Dienstag, 5. Januar 2016

Freigefegt

Sebalds Blick

Beckett und Proust verwahren wir in unterschiedlichen Schubladen unserer Vorstellung, imgrunde sind wir verwundert, daß der eine über den anderen geschrieben hat. Beckett schickt seinem Aufsatz eine resolute Klarstellung voraus. Sein Buch handle weder von dem legendären Leben und Sterben Marcel Prousts noch von dem geschwätzigen alten Weib der Briefe noch von dem Verfasser der Essays. Es wäre jedem Prosawerk von Format zu wünschen, es fände jemanden, der es so entschlossen freifegt. Wenn Sergio Chejfec davon spricht, daß wir Sebald mit Bewunderung und in reiner ästhetischer Freude lesen, hat er eine vergleichbare Bereinigung vollzogen, denn die Arbeiten über Sternheim und Döblin und andere Arbeiten dieser Art wird er bei seinem Urteil nicht im Sinn gehabt haben. In den Arbeiten über Sternheim und Döblin ist Sebald selbst eindeutig nicht den Weg von Beckett und Chejfec gegangen. Im werkimmanenten Verstehen sieht er einen Trick der Nachkriegsgermanistik, der Wahrheit nicht ins Auge zu blicken, und fordert, die damals dominante sogenannte kritische Theorie vor Augen, eine soziologische Herangehensweise. Ohne sich von der aggressiven Weise des jungen Sebald anstecken zu lassen, zeigt Jakob Hessing*, daß der kritiko-soziologische Zugriff in der Hand Sebalds letztlich nicht erfolgreich war.

Man könnte meinen, Sebald habe als Prosadichter ein ähnliches Schicksal, wie er es Sternheim und Döblin mit dem soziologischen Zugriff bereitet hatte, zu vermeiden versucht, indem er die Erde vorsorglich entvölkerte.

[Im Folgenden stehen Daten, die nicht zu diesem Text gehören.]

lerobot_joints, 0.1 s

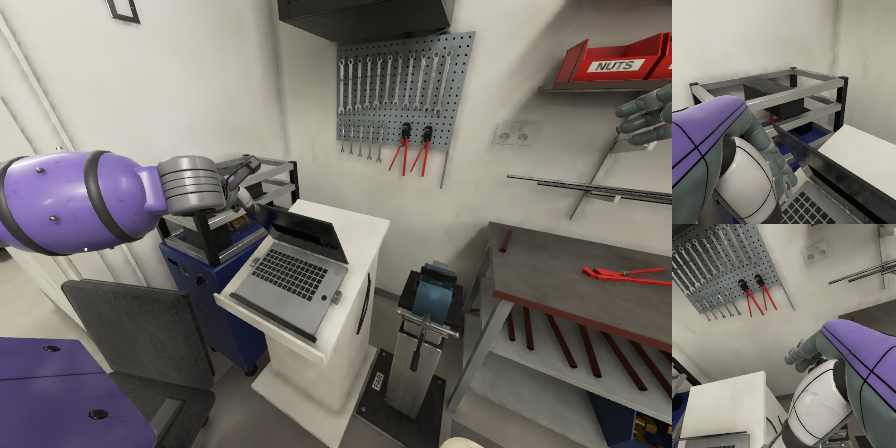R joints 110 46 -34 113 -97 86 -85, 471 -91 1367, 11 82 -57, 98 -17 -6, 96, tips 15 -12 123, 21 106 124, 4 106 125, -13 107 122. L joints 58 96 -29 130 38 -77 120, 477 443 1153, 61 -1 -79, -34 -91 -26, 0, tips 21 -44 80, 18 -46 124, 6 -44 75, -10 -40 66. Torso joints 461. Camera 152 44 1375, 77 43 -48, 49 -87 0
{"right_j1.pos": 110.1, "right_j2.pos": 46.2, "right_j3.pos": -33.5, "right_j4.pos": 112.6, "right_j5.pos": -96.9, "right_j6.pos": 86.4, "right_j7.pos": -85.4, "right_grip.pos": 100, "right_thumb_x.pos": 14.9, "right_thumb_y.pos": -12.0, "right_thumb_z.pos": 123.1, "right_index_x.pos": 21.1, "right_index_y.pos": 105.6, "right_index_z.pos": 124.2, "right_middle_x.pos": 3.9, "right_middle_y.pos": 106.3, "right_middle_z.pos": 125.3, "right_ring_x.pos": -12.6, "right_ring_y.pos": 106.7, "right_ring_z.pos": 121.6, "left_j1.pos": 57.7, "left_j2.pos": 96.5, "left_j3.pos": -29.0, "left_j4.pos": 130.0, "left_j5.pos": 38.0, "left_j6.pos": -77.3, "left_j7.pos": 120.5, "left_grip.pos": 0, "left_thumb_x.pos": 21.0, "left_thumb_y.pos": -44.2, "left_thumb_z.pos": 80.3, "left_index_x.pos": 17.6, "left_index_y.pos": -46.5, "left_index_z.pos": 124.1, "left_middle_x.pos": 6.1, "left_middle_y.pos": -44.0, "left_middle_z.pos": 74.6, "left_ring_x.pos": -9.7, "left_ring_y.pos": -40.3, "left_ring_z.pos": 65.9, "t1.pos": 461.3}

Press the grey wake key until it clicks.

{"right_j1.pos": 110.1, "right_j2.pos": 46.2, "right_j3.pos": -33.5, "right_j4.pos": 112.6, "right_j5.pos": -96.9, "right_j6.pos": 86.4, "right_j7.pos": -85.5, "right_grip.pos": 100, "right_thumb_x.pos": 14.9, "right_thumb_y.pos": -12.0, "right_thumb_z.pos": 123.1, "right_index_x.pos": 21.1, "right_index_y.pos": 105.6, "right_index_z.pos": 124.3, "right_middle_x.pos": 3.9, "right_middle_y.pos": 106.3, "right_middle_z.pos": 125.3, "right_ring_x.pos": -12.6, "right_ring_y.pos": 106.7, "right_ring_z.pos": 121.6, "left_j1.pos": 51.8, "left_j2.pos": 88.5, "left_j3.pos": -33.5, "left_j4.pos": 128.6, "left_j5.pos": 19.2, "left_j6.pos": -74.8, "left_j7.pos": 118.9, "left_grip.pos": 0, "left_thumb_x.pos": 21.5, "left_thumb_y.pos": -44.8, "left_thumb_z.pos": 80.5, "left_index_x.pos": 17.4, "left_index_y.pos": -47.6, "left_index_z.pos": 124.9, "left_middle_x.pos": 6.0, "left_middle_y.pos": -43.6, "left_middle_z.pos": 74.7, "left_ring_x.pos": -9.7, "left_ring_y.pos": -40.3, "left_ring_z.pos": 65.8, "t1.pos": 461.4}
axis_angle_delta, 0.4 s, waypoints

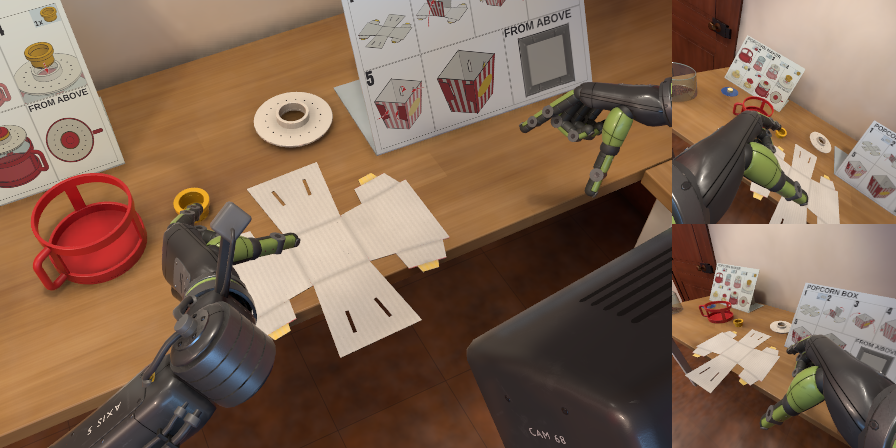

Die Großstadt Manchester ist so gut wie menschenleer, die Bewohner Prags, sämtlich chronische Raucher, sind nicht mehr weit von ihrem Ende entfernt, in Terezín ist lediglich ein Geistesgestörter in einem zerrissenen Anzug noch unterwegs, bevor auch er urplötzlich vom Erdboden verschluckt wird, und auch Brüssel, die europäische Hauptstadt, ist vornehmlich nurmehr von einigen Buckligen und Irren bewohnt. Zwar besteht die Gesellschaft, folgt man Luhmann, nicht aus Menschen, der Mensch ist der Gesellschaft äußerlich, andererseits aber gibt es keine Gesellschaft ohne das humane Substrat. Bei Sebald treffen wir nur auf vereinzelte Exemplare des Homo Sapiens, Malachi in Venedig, Salvatore Altamura in Verona, Aurach in Manchester, Selwyn, Garrad, Hamburger, Le Strange in Südostengland und einige andere mehr über die Welt verstreut, eine Gesellschaft ergibt sich daraus nicht. Keine Gesellschaft, keine Soziologie sollte man meinen, die Vorsichtsmaßnahme hat allerdings Fridolin Schley nicht daran hindern können, den geballten soziologischen Zorn, nunmehr in der Machart Bourdieus, auf Sebald niederfahren zu lassen.

Hessing hält sich im wesentlichen in dem Bereich, den Beckett bei seinem Blick auf Proust umstandslos beiseite geschoben hat, und wirft von da aus vorsichtige Blicke auf das Prosawerk. Im Zentrum steht dabei das Thema des deutschsprachigen Judentums, das, beginnend mit Sternheim und Döblin, zahlreiche wissenschaftliche Arbeiten und Essays dominiert und unübersehbar auch in die Prosa vordringt. Weniger auffällig ist es in den Schwindel.Gefühlen und den Ringen des Saturn, wenn man absieht von dem Italienreisenden Kafka, der, ganz und gar Jude, aufgrund seiner übergroßen Qualität das paulinische Universalismusgebot erfüllt, hier ist kein Jude noch Grieche &c. Sebald betont demgegenüber in einem seiner Aufsätze Kafkas Judentum, indem er durch eine raffinierte linguistische Operation den Landvermesser K. in den Messias verwandelt. Er stellt diese Wandlung als unzweifelhaft hin, nach Hessings Einschätzung ist sie nichts weniger als das. Vielleicht ist es unter anderem die Freude an kühnen Behauptungen, die Sebald von der Literaturbetrachtung zur Literatur gebracht hat. Hier kann er versteckt hinter einer vorgeblich schwach fiktionalisierten dokumentarischen Haltung ungeahndet auch übermütig-dreiste Fiktion betreiben, indem er etwa den Erzähler eine Passage aus Conrads Kongotagebuch wortwörtlich erinnern läßt und sie auch wortwörtlich mitteilt, obwohl keines dieser wortwörtlichen Wörter im Tagebuch auftaucht. Wer ist nicht der Zeitungsnachricht vom Tode des Majors Wyndham Le Strange auf den Leim gegangen. In den Ausgewanderten ist das jüdische Thema so dominant, daß wiederholt von den vier jüdischen Protagonisten zu lesen war, offenbar unter Einbeziehung des Großonkels Adelwarth und damit auch seines Großneffen, dem Erzähler, und letztlich also auch des Autors. Hessing stellt demgegenüber zum in dieser Weise judaisierten Sebald bündig fest: Das Judentum ist  ihm immer fremd geblieben. Es wäre demnach ein Fremdkörper im Werk. Man denkt an Tolstoi, dessen flach rationalistisch-christliches Moralisieren, wie man heute sagt: nervt. Man kann sich aber nicht sicher sein, was der Prosa widerfahren wäre, hätte man diesen Teil, diesen Impetus operativ entfernt.

Hessings Aufsatz schließt mit einem schönen Blick auf Mathild Seelos, Sebalds bevorzugte Heroine, seine weibliche Inkarnationsfigur, die als solche gleichsam ein Paar bildet mit dem Major George Wyndham Le Strange (GWS).